В Хуснутдинове проснулся дух противоречия. — А мы тут при чем? Это дело субчиков. У них свое начальство в Н-ске.

— Даже если все их начальство приедет сюда, без вас им не справиться, — подбросил Хозяину очередного леща Федя. — Конечно, все это нужно сделать из человеческих соображений, но и… Вы же понимаете, полгода назад мы с вами говорили, что у нас не Швейцария, где после митинга или какой-нибудь акции протеста все идут в закусочную пить пиво и закусывать сосисками. У нас пива нет, сосисок тоже, а вот водки навалом…

— Понял, понял, — сморщился Хуснутдинов, и Федя не стал продолжать, хотя сделать это стоило бы.

В октябре прошлого года в СМУ пять дней не выдавали зарплату: в банке не было денег. Потом какую-то сумму нашли, и главбух, чтобы не очень утруждать своих работников перерасчетами, решил выдать не всем по ползарплаты, а полностью, но выборочно. И, конечно, первыми ее получили конторские и постоянный состав. Командированным и спецконтингенту денег не хватило, а им, если верить их лидерам, деньги были нужнее, чем кому-либо.

Возник конфликт, который можно было мирно разрешить, но пришедшие к главбуху представители командированных и «условников» не были им приняты. Все это закончилось дракой, переросшей в массовые беспорядки, в ходе которых были разгромлены контора и общежитие спецкомендатуры. Стройка остановилась на три дня. Главбух срочно лег в больницу. Хуснутдинов потребовал наряд милиции для охраны собственной персоны, а с его водителя на несколько дней слетела маска обычной наглости.

Федя знал о зреющих беспорядках и просил Хуснутдинова либо вообще не выдавать зарплату, либо выдать всем по половине. Но Хозяин так не сделал и был наказан, и с той поры, как всякий неглупый человек, стал прислушиваться к намекам Внучека: какой же начальник откажется от собственной выгоды.

— Я позвоню? — спросил Федя.

Хуснутдинов с готовностью кивнул: ему не хотелось развивать тему прошлогодних беспорядков.

Федя позвонил в отделение и попросил шефа прислать за ним машину.

— Возьми мою, — сказал Хуснутдинов, одним ухом слушавший его.

— Нет, — ответил Внучек, — мне еще в одно место заехать надо.

— A-а, тогда, конечно, — произнес Хозяин и уткнулся в бумаги.

Федя, однако, хитрил, некуда ему было заезжать.

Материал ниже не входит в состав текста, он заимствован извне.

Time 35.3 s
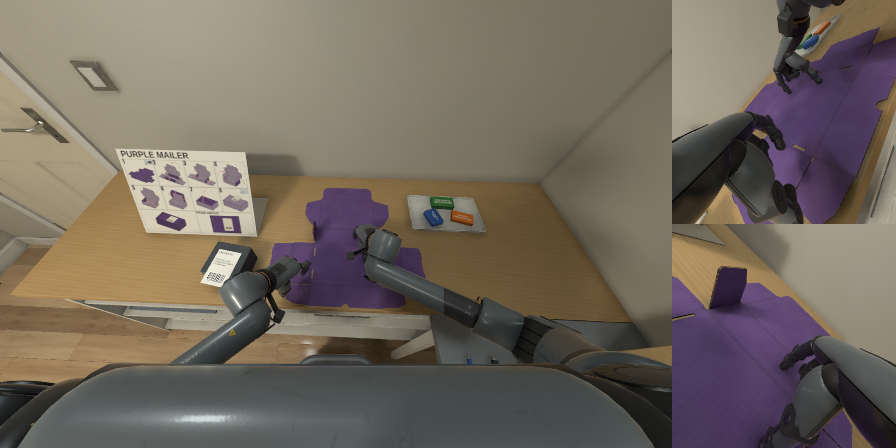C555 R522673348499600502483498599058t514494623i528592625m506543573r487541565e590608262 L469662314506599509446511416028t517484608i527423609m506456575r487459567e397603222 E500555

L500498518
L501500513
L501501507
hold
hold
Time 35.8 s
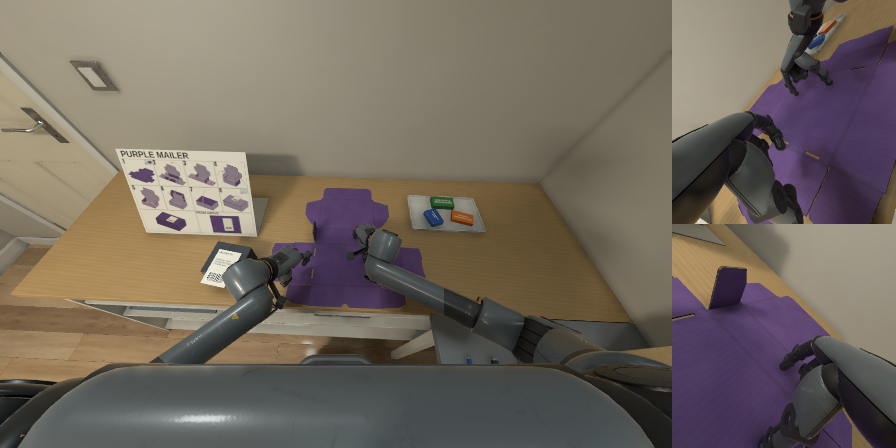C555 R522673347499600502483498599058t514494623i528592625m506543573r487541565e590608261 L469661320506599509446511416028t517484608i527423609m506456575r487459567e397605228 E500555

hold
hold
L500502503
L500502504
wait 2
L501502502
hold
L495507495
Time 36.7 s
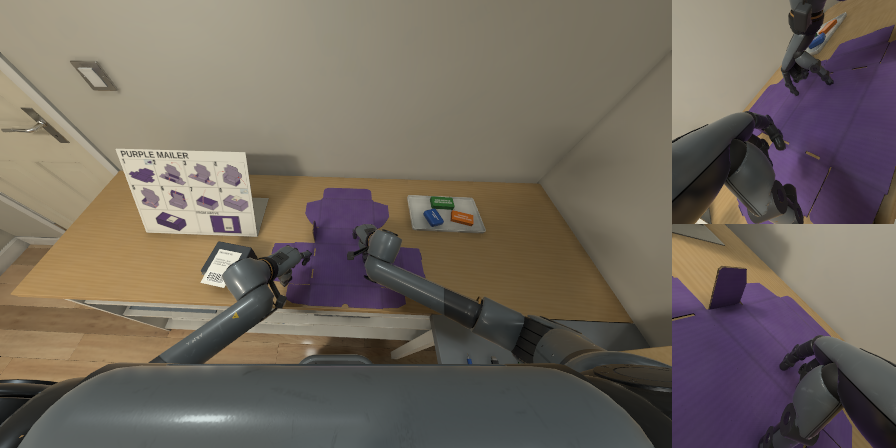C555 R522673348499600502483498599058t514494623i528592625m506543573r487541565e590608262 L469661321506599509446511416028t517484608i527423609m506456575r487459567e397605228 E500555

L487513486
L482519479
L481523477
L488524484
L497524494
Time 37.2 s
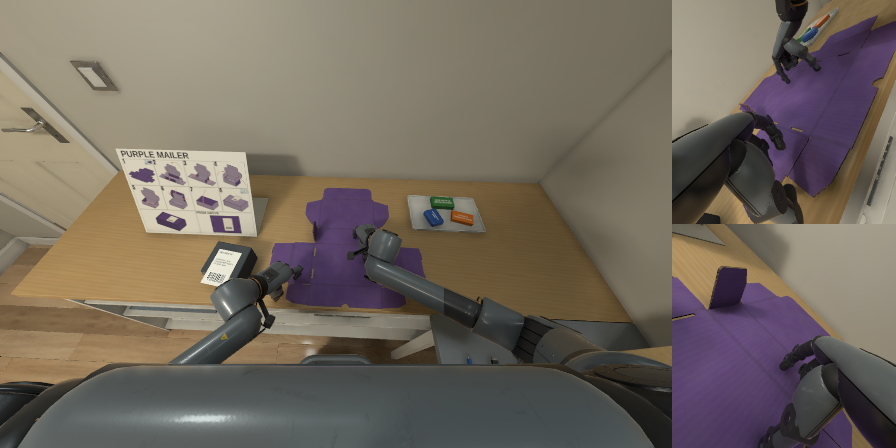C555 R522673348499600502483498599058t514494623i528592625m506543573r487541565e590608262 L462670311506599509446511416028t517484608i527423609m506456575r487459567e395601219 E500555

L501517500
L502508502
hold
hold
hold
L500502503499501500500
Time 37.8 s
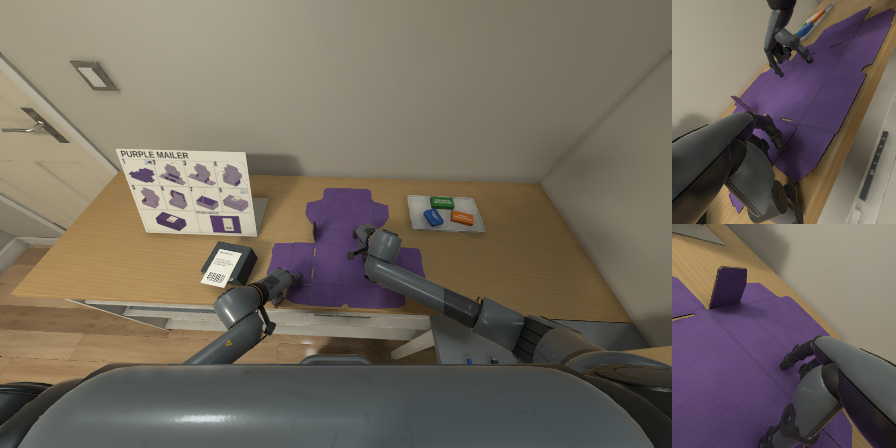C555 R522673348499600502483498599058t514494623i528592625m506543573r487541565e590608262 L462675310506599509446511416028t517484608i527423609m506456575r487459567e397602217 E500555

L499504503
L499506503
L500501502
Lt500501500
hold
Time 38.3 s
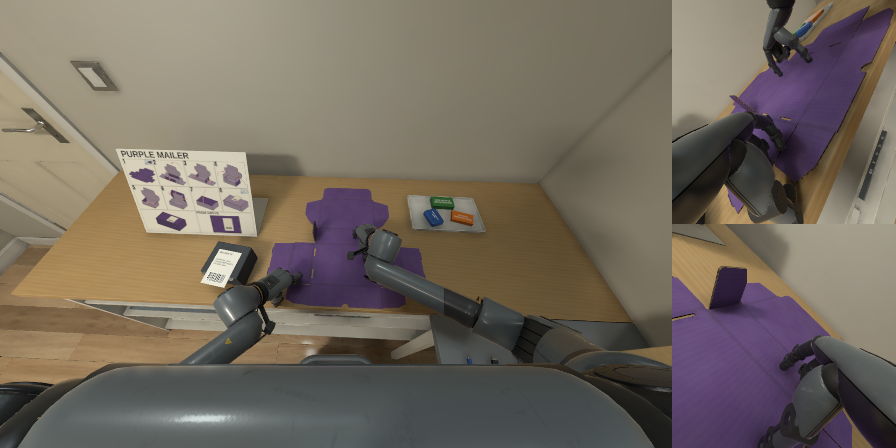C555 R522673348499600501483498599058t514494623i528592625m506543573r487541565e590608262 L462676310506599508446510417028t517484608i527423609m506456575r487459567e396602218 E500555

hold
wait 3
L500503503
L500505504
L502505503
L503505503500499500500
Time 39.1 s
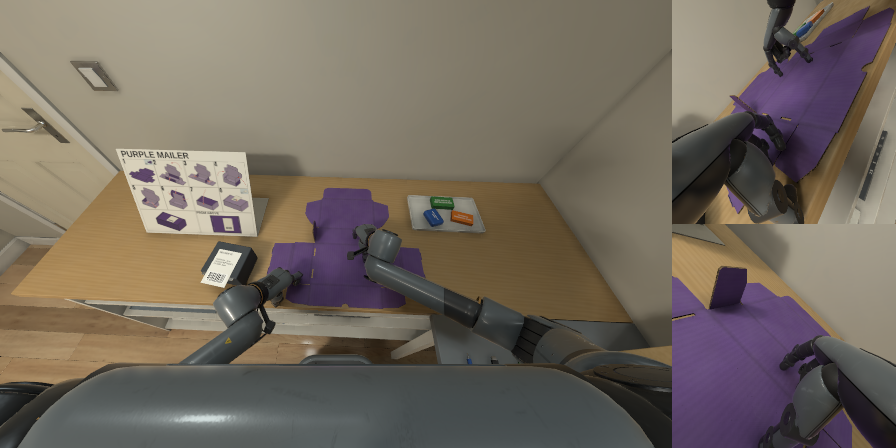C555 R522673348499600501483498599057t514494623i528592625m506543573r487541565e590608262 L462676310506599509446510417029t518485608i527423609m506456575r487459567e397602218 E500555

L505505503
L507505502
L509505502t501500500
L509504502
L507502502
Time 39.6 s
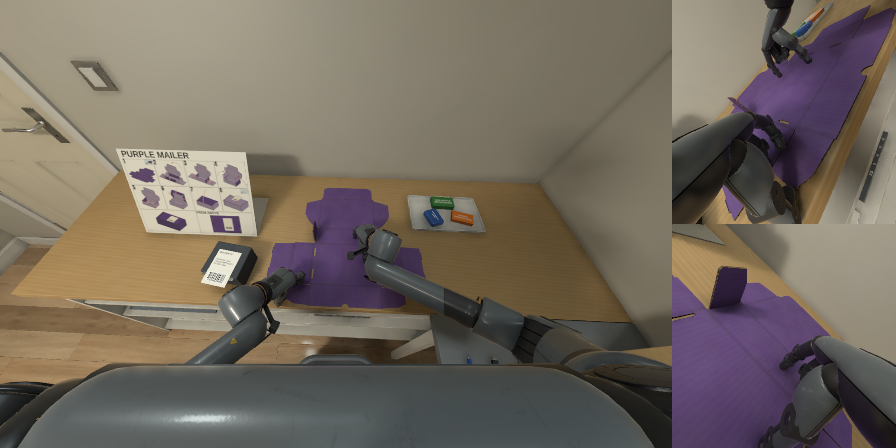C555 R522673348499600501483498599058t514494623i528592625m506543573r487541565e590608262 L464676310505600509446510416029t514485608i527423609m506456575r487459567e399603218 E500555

И от машины Хуснутдинова он отказался вовсе не из-за неприязни к его водителю. Федя решил использовать время, пока будет ждать машину, для визуального контакта с Кондратьевым.

Почти одновременно с отделенческим «Уазиком» на дороге показались трое. Шеф назвал бы их маленькими начальниками. К таковым он относил инженеров, пребывающих на рядовых должностях, не имеющих своих машин, вкалывающих день и ночь на участках и даже в конторе появляющихся только ради планерок и получения зарплаты. Одним из троих был Кондратьев. Он, конечно, заметил спичку в зубах у капитана — визуальный контакт состоялся.

3

— Ну как, рука супостата не просматривается? — спросил шеф, когда Федя появился в отделении.

— Просматривается, — ответил Федя. — Один у нас супостат — мы сами.

— Да, — многозначительно подтвердил шеф, — в этой стране главный супостат — раздолбайство, а раздолбай — враг номер один.

— И долболоб тоже, — добавил Федя, имея в виду совсем не то, что имел и виду шеф, и думая, что почти все перестали говорить «у нас», «в нашей стране», а модно стало говорить «в этой стране», и все, от Президента до райкомовского инструктора, говорят именно так.

— Однако с этим супостатом мы справиться не можем: раздолбайство в этой стране вечно, — сказал шеф и, помолчав, добавил фразу Шелленберга из «Семнадцати мгновений весны», которую повторял по три раза на дню: — Оно бессмертно, как бессмертен в этом мире сыск…

Шеф еще о чем-то говорил. Он был в прекрасном настроении, видимо, успел доложить в управление о происшествии первым.

Федя слушал его вполуха, так как боялся прозевать звонок в своем кабинете. Он специально оставил там дверь открытой, а дверь кабинета шефа не закрыл. Дверь кабинета секретарши также была открыта, и оттуда доносились обрывки разговора Раисы Михайловны с одной из многочисленных подруг. Вообще-то раньше подруг было еще больше, но времена изменились, и уже не престижно дружить с сотрудниками КГБ.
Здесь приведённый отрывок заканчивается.